The price we pay for this (read extra cost) is in longer feedback loops. Instead of pairing on a piece of code, I code it; check it in; wait for review comments tomorrow. And we have to pay close attention to having detailed written communication to manage the handoffs effectively. We are of course operating under the mantra of “communication rather documentation” but notes in a wiki and email always fall short of face-to-face or a phone call.

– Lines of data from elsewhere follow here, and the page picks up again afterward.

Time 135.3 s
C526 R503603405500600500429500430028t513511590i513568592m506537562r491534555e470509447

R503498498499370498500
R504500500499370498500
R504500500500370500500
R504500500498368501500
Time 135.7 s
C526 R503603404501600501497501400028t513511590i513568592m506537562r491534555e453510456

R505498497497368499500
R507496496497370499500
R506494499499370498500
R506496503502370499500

On the topic of technical debt, there has also been recent threads (and even a mini-conference coming up at the end of the week) looking for a better metaphor such as flipping it on its head and making technical investments rather than call it technical debt, but anyway I’ll assume you know what I mean. Our number one debt is legacy code with no automated tests. For this reason, we do work on stories that are nothing but get a particular feature at least under some sort of automated test. The other big class of debt is a non-OO base which means to reuse anything it must first always be refactored. This combined with the lack of tests means moving pretty slowly to try to avoid incurring bugs.
Outside of keeping focused on those two topics, we’ve employed a Kanban process to reduce the number of stories in progress at any given moment. It’s normal for a collocated team to only work on as many stories as the number of pairs will allow. If you’re blocked on any given story, you find and ask the right person and move on. With a distributed team, it’s very tempting if you have to wait 12 to 24 hours for an answer to put the blocked story on hold and start another story. But this leads us down the path of additional context switching (among n+1 stories now) and of course incurs additional waste by putting story 1 in inventory while beginning to build inventory around story 2. A limited number of Kanban tickets are how we at least limit this amount of waste.

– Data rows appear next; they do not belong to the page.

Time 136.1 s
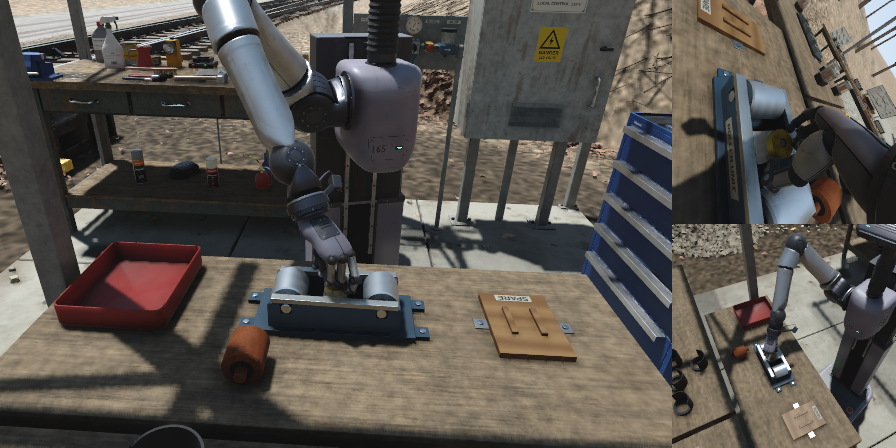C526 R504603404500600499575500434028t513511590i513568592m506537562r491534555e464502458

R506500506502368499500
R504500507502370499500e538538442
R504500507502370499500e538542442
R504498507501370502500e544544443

On a more practical level, what happens when we start even more stories is that we end up with even more stories blocked over time due to lack of attention and this directly increases (rather than reduce) our cycle time. This to me is direct evidence that cycle time is far more important than efficiency. It’s efficiency and wanting to efficiently use those programmer hours that tempts you to start yet another story. Yet it turns around and has a negative impact on the number of stories you can get done.

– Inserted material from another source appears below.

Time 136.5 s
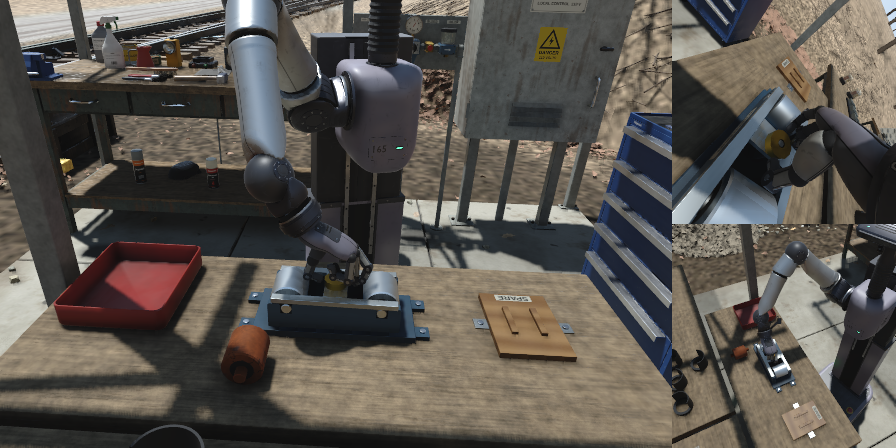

I’m very interested to hear any suggestions from people out there as to what you think we could do to improve. Or if you think we just need to plug along and get the technical debt down enough that we can finally starting flowing faster?
Lastly, it occurs to me that actually drawing out a value stream map and looking there for waste may be a valuable step. With that, it seems the real cycle time is from the point of having a story defined to the point that it is in production. Which raises the question: is that the cycle time we should be tracking and minimizing to truly “optimize the whole”?